Tech companies continued to successfully source fundraising during the Covid-19 lockdown with no major challenges, according to a survey carried out by Mason Hayes & Curran.
MHC’s Tech Companies: Funding Innovation Survey was carried out at a recent webinar hosted by the firm and attended by over 100 investors, advisors and representatives from tech companies.
Despite the challenging business environment, just under half of the survey respondents said that they are cautiously optimistic about fundraising streams remaining open for tech companies into the final quarter of 2020.
One in four of those surveyed by MHC believe that businesses are entering a time of great opportunity to raise funding; however, three in 10 expected the next few months to be very challenging for fundraising tech companies.
Some 85% of respondents said that funding transactions completed during the lockdown had been finalised without major challenges.

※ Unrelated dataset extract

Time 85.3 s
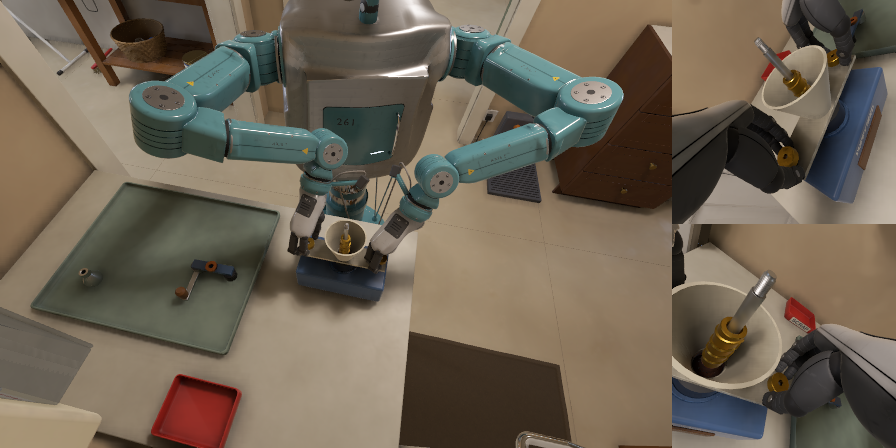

MHC’s research shows that straight equity investment is the most common form of fundraising for tech businesses (48%), followed by equity/debt hybrid at 39%. One in eight respondents stated that venture debt is the most common for them, while no-one reported using alternative lending.

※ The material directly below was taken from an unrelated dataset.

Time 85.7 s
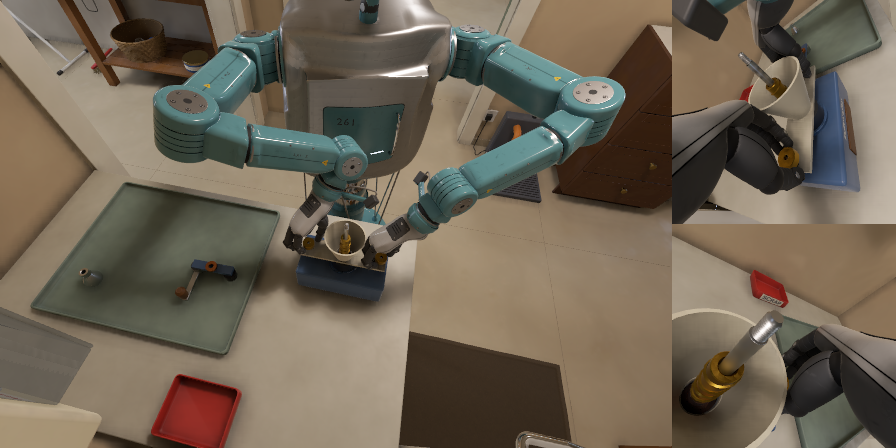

Commenting on the results, Robert Dickson, corporate partner with MHC, said that it was pleasing to see the degree of optimism present. “The operating environment for businesses has been challenging, but there are many opportunities for tech companies on the horizon.
“As we become more reliant than ever before on technology because of the pandemic, we are seeing tech companies innovating and creating products that provide solutions to real-life problems. Investors are attracted by this innovation and creativity.”